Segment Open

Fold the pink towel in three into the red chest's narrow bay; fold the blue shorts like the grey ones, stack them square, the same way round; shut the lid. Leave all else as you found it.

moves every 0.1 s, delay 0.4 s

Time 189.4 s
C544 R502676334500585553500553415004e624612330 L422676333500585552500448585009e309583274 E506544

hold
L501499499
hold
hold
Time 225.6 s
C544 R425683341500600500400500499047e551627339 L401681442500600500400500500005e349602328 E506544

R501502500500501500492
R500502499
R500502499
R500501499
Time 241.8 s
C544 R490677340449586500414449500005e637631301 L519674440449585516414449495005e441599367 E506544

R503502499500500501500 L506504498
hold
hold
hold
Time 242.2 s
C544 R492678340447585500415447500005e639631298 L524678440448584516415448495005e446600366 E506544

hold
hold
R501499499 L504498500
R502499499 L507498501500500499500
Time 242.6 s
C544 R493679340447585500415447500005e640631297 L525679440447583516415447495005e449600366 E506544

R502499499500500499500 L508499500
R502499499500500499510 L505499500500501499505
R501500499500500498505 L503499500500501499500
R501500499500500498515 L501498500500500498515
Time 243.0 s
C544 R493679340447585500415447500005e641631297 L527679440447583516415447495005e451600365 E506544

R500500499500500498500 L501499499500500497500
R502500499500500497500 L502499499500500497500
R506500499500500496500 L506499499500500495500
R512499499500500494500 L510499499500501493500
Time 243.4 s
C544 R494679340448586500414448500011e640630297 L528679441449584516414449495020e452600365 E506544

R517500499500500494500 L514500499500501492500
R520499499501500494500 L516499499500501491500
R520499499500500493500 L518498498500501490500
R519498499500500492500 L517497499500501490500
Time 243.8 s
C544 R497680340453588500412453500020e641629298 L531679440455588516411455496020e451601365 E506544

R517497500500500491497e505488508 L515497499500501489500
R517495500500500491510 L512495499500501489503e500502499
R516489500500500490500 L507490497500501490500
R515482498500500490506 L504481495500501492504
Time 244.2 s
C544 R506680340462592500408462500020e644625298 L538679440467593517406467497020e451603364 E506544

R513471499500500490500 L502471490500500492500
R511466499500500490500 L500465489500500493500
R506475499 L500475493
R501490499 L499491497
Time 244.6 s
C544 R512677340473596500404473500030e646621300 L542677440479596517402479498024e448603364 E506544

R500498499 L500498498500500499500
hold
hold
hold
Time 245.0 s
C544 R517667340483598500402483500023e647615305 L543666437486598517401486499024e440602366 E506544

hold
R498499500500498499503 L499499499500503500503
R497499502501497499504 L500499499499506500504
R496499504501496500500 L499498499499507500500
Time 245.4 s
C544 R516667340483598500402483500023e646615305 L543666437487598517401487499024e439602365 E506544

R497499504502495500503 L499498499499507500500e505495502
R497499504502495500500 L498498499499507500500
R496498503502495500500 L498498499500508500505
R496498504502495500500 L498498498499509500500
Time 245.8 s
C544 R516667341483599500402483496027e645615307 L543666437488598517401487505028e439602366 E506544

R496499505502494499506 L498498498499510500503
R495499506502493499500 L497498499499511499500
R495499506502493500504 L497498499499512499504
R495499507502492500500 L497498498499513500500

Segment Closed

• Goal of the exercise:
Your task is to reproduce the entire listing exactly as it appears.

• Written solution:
Fold the pink towel in three into the red chest's narrow bay; fold the blue shorts like the grey ones, stack them square, the same way round; shut the lid. Leave all else as you found it.

moves every 0.1 s, delay 0.4 s

Time 189.4 s
C544 R502676334500585553500553415004e624612330 L422676333500585552500448585009e309583274 E506544

hold
L501499499
hold
hold
Time 225.6 s
C544 R425683341500600500400500499047e551627339 L401681442500600500400500500005e349602328 E506544

R501502500500501500492
R500502499
R500502499
R500501499
Time 241.8 s
C544 R490677340449586500414449500005e637631301 L519674440449585516414449495005e441599367 E506544

R503502499500500501500 L506504498
hold
hold
hold
Time 242.2 s
C544 R492678340447585500415447500005e639631298 L524678440448584516415448495005e446600366 E506544

hold
hold
R501499499 L504498500
R502499499 L507498501500500499500
Time 242.6 s
C544 R493679340447585500415447500005e640631297 L525679440447583516415447495005e449600366 E506544

R502499499500500499500 L508499500
R502499499500500499510 L505499500500501499505
R501500499500500498505 L503499500500501499500
R501500499500500498515 L501498500500500498515
Time 243.0 s
C544 R493679340447585500415447500005e641631297 L527679440447583516415447495005e451600365 E506544

R500500499500500498500 L501499499500500497500
R502500499500500497500 L502499499500500497500
R506500499500500496500 L506499499500500495500
R512499499500500494500 L510499499500501493500
Time 243.4 s
C544 R494679340448586500414448500011e640630297 L528679441449584516414449495020e452600365 E506544

R517500499500500494500 L514500499500501492500
R520499499501500494500 L516499499500501491500
R520499499500500493500 L518498498500501490500
R519498499500500492500 L517497499500501490500
Time 243.8 s
C544 R497680340453588500412453500020e641629298 L531679440455588516411455496020e451601365 E506544

R517497500500500491497e505488508 L515497499500501489500
R517495500500500491510 L512495499500501489503e500502499
R516489500500500490500 L507490497500501490500
R515482498500500490506 L504481495500501492504
Time 244.2 s
C544 R506680340462592500408462500020e644625298 L538679440467593517406467497020e451603364 E506544

R513471499500500490500 L502471490500500492500
R511466499500500490500 L500465489500500493500
R506475499 L500475493
R501490499 L499491497
Time 244.6 s
C544 R512677340473596500404473500030e646621300 L542677440479596517402479498024e448603364 E506544

R500498499 L500498498500500499500
hold
hold
hold
Time 245.0 s
C544 R517667340483598500402483500023e647615305 L543666437486598517401486499024e440602366 E506544

hold
R498499500500498499503 L499499499500503500503
R497499502501497499504 L500499499499506500504
R496499504501496500500 L499498499499507500500
Time 245.4 s
C544 R516667340483598500402483500023e646615305 L543666437487598517401487499024e439602365 E506544

R497499504502495500503 L499498499499507500500e505495502
R497499504502495500500 L498498499499507500500
R496498503502495500500 L498498499500508500505
R496498504502495500500 L498498498499509500500
Time 245.8 s
C544 R516667341483599500402483496027e645615307 L543666437488598517401487505028e439602366 E506544

R496499505502494499506 L498498498499510500503
R495499506502493499500 L497498499499511499500
R495499506502493500504 L497498499499512499504
R495499507502492500500 L497498498499513500500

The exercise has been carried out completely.